First, the machines from major manufacturers like Dell include very little variety. You have a "choice" of a powerhouse that sounds like a jet taking off or an anemic machine that is silent. No manufacturer made anything like what I wanted. There is a huge variety in enthusiast parts.

Second, I got higher quality components. I've cracked open Dell machines half a dozen times and found poor quality parts. For example, my parents were having trouble playing a train game with 3d graphics. The board had a video card slot, but it turned out Dell had disabled the video slot in the BIOS to prevent it from being upgraded. As a result my parents had to buy a brand new machine they did not need. I also bought four machines from Dell one time and all four died within 9 months. It turned out the drives they used had been recalled by the manufacturer before Dell shipped them. Manufacturers like Dell compete on price not on quality. You will get far better quality parts from a custom build.

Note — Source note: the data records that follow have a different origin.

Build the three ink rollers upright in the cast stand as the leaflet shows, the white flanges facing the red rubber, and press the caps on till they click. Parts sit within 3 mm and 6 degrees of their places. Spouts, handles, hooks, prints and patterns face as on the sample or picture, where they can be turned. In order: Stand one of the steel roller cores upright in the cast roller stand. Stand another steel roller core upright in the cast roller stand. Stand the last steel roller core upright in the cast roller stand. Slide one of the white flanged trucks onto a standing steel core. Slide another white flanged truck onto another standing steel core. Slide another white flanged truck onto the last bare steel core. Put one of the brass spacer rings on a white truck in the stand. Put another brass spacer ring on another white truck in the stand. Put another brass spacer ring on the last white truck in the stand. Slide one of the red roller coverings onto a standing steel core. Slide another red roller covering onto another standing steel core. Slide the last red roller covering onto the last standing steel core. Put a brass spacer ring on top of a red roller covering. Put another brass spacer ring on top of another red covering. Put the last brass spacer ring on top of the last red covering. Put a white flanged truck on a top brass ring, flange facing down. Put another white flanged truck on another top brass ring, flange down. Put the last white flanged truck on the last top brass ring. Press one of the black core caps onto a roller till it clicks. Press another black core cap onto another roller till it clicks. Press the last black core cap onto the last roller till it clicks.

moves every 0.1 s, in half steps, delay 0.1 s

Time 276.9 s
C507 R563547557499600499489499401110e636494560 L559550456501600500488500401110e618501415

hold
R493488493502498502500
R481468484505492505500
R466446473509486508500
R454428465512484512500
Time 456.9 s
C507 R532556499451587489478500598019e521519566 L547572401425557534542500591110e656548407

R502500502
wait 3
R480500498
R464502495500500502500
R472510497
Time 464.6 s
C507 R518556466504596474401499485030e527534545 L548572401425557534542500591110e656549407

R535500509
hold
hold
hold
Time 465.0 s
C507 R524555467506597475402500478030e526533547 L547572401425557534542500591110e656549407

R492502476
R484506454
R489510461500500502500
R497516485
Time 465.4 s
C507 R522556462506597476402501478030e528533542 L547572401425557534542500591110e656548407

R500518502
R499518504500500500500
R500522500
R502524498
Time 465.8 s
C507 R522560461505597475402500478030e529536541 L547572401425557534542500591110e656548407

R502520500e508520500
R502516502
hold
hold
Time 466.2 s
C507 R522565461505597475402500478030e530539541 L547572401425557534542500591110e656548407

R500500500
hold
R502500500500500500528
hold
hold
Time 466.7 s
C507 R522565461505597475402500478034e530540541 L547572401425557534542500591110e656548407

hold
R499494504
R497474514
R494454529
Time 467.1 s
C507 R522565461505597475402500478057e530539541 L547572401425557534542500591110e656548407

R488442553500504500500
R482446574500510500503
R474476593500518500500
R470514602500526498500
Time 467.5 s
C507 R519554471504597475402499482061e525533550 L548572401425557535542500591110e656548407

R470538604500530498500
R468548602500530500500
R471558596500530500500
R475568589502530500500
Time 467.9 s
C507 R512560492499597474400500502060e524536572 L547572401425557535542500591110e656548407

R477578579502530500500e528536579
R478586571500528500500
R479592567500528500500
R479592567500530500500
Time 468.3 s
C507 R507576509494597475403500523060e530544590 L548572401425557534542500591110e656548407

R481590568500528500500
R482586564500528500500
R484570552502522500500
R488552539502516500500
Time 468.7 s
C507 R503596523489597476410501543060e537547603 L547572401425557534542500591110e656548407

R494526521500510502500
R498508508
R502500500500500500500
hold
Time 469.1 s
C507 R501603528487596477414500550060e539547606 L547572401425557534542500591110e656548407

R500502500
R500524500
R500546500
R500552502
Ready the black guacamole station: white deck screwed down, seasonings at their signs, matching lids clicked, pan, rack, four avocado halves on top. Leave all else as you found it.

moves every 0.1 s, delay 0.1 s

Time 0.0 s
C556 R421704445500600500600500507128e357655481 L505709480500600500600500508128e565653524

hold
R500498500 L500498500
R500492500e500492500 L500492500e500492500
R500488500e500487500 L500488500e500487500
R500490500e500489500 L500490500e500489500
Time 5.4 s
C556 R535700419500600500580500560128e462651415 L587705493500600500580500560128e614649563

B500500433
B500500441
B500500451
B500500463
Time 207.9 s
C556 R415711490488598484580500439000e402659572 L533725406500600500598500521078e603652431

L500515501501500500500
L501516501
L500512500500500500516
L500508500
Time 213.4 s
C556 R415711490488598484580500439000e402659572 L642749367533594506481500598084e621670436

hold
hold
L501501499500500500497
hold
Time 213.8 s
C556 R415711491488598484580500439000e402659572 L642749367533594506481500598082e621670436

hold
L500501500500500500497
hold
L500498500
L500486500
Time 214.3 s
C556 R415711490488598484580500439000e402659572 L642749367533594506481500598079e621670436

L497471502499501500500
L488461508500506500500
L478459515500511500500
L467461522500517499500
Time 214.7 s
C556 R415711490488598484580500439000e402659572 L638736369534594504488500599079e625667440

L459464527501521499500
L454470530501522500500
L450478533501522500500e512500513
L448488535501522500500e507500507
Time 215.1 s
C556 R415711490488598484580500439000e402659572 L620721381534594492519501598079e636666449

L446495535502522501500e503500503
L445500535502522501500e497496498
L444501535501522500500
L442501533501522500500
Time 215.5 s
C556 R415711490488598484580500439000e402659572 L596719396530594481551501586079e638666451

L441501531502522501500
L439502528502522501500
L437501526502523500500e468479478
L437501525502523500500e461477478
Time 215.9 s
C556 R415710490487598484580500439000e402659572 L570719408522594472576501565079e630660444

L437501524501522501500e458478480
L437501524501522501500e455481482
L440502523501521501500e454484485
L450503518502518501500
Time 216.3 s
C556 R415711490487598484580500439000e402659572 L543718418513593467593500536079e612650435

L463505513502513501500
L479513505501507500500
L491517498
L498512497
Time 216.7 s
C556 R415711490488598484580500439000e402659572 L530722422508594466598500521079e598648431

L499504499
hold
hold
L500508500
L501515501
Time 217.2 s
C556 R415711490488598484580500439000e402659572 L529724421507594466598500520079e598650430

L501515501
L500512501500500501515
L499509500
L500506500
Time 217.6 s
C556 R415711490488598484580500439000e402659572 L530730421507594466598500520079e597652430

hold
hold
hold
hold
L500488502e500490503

I would consider picking the individual parts yourself and either putting it together yourself or getting your favorite shop to build it. I can give more details or parts recommendations if you are interested in going this route.

Thanks for the recommendation of Metro Computer Works. Took our dead laptop to them yesterday to try to recover the data that was there. He had the same recommendation for us - turn the hard drive into a portable drive - but didn't have any boxes on hand. I asked him if I could find the appropriate equipment at Frye's and he sent me on my way to do it on my own - no charge even!